Теперь ему было что поделить с благословенным Мурзой, правителем горных витязей.
А войско росское и впрямь вскоре к владениям оркским двинулось. Повозки скрипели, подковы стучали по дорогам разрушенным, ратники пешие лаптями да сапогами старыми пыль поднимали. Жёны да невесты любимых провожали, а детки малые слезами заходились.
Войско Росслана хоть и медленно, но приближалось к предгорьям. Война, к которой со слепым упрямством так стремились орские правители, становилась неизбежной. Рахмед со страхом вдруг понял, что настало время великой битвы, а значит, ему следует призвать старейшин младших родов и ещё более отдалённых, замкнутых в себе кланов. Клич был кинут, и в назначенный час старейшины и военачальники собрались в просторном доме верховного эмиреда.
— Король Рутении вышел на тропу войны! — одетый в шубу из шкуры белого горного волка Рахмед величественно развалился на специально постеленных для него подушках.

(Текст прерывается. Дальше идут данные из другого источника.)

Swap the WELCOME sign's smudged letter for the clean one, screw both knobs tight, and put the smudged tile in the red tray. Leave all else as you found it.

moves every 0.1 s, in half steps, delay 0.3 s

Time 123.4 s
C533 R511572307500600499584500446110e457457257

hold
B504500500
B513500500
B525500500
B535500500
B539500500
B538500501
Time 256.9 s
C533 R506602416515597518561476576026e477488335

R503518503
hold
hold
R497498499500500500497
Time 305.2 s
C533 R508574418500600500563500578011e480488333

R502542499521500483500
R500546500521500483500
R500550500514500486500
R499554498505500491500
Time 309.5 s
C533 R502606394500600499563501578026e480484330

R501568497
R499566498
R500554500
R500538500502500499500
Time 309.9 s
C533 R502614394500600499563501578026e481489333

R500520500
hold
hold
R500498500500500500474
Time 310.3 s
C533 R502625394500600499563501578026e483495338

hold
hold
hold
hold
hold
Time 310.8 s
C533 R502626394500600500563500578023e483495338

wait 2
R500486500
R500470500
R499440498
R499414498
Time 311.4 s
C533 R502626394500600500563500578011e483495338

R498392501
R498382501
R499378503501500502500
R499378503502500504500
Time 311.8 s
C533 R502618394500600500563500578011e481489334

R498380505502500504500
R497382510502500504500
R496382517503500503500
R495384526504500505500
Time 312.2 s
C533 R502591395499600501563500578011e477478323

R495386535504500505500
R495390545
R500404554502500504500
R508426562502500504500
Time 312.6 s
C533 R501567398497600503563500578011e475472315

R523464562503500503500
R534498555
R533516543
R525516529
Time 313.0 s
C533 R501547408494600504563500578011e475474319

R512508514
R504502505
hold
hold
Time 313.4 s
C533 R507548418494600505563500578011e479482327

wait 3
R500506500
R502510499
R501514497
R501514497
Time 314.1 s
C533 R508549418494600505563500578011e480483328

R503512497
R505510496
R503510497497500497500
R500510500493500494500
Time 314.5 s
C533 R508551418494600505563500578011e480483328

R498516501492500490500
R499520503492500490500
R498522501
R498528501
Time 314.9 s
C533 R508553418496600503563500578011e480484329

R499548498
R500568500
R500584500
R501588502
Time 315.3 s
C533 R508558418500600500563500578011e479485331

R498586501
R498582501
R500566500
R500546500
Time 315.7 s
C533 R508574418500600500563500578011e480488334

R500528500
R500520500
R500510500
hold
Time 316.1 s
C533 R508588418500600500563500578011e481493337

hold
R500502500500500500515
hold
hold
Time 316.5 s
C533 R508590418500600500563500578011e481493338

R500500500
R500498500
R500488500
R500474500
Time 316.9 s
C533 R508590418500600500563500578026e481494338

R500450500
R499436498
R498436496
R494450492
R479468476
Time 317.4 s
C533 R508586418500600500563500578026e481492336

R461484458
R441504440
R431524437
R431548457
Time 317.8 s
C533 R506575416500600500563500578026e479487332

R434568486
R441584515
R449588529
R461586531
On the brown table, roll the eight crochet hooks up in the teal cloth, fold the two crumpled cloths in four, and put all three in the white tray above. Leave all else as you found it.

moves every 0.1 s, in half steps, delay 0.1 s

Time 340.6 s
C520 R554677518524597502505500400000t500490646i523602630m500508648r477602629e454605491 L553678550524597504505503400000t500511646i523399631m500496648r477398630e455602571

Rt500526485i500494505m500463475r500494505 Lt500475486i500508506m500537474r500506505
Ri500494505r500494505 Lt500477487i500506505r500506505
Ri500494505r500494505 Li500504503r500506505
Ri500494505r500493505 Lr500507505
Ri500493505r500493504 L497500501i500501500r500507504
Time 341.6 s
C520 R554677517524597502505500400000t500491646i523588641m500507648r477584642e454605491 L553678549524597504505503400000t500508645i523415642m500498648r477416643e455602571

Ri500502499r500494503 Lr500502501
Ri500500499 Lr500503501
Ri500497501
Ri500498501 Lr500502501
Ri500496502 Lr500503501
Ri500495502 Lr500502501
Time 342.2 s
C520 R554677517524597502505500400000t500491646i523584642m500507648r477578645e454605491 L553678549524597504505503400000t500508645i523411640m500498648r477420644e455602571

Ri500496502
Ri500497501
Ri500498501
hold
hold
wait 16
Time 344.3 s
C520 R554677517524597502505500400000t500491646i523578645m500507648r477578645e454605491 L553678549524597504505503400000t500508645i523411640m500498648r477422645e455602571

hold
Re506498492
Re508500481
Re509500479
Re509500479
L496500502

— У-у-у, — в едином порыве взвыли приглашённые старейшины, но эмиред воздел вверх руку, призывая к спокойствию.
— Его войско в трёх днях пути от нашей столицы, но, — верховный вождь улыбнулся, — волей Всевышнего идти они будут семь. Мы долго готовились, ибо знали, что час этот неизбежен. И вот он настал. Встретим же врага так, как и подобает настоящим воинам, пиками да стрелами! Завалим их трупами наши горы и долины! И да славятся наши предки! — произнеся ритуальную фразу, Рахмед обвёл взглядом всех присутствующих. — А теперь пусть выступят старейшины старших родов, славные воители, отличившиеся в первых, самых жестоких и кровавых битвах! Слава им, первыми принявшим удар на свои плечи. Слава!
— Слава! Слава! Слава! — подхватили все.
— Слава! — повторил Рахмед и вновь поднял руку, призывая к тишине. Он нарочно возвысил сидевших перед ним "воителей", назвав разбойные набеги битвами. Ведь кому, как не ему, было знать, что за "битвы" случались при налёте на неохраняемые обозы, на маленькие крестьянские посёлки, с их беззащитными, вооружёнными лишь косами и деревянными вилами жителями.
— Я скажу так, — первым поднялся самый знатный из всех приглашённых старейшин глава рода Нахалаги с длинным именем Нураим-ца-лахмур, — бивали мы россов не единожды, и сейчас разобьём.
— Правильно говоришь, почтенный! — поддержали его сидящие в первом ряду. — Добыча сама в руки идёт!